Poder-se-ia até mesmo perguntar se uma formação ética em instituições
educacionais é realmente possível? Ou se tal formação depende de tantas variáveis,
notadamente afetivas, que nenhuma estratégia pedagógica pode pretender-se eficaz. Em
outras palavras, o que deveríamos esperar deste tipo de formação na vida escolar? O
conhecimento das noções morais, a capacidade de explorar sua dialética própria? O
SESI inclina-se por considerar relevante a simples apropriação dos conceitos, sem maior
pretensão em influenciar o comportamento moral. Sua hipótese é que a apropriação dos
conceitos suscita, em alguma medida, não conhecida porém não nula, o despertar de
sentimentos morais, com o que o processo educativo atinge algum grau de eficácia.

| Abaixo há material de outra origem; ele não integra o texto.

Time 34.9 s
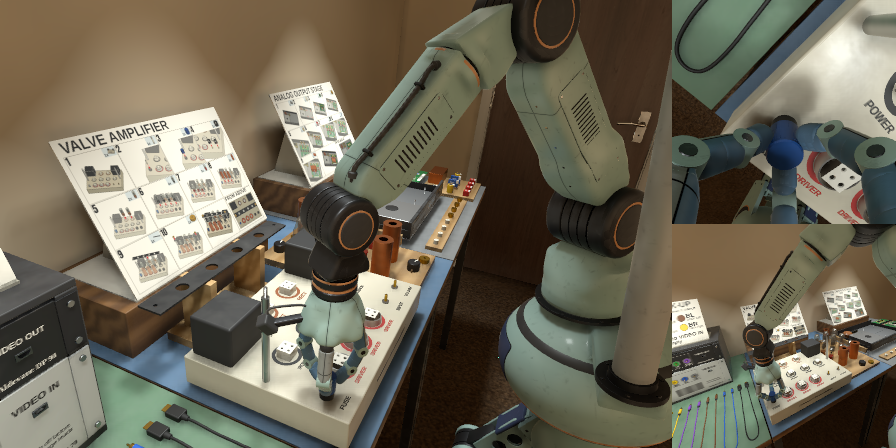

Em suma, propostas não faltam e existem avaliações sobre a sua eficácia. Logo,
a tarefa da mesa redonda formação ética será, por um lado, avaliar as dimensões
psicológicas e sociológicas que presidem o desenvolvimento de atitudes éticas, e, por
outro, levando em conta na medida do possível o que foi discutido nas duas mesas
redondas anteriores, apresentar e avaliar propostas pedagógicas para promover tais
atitudes.
O tratamento destes temas delineia o campo de aspirações deste Seminário sobre
Ética na Educação Básica para a Rede SESI de Ensino.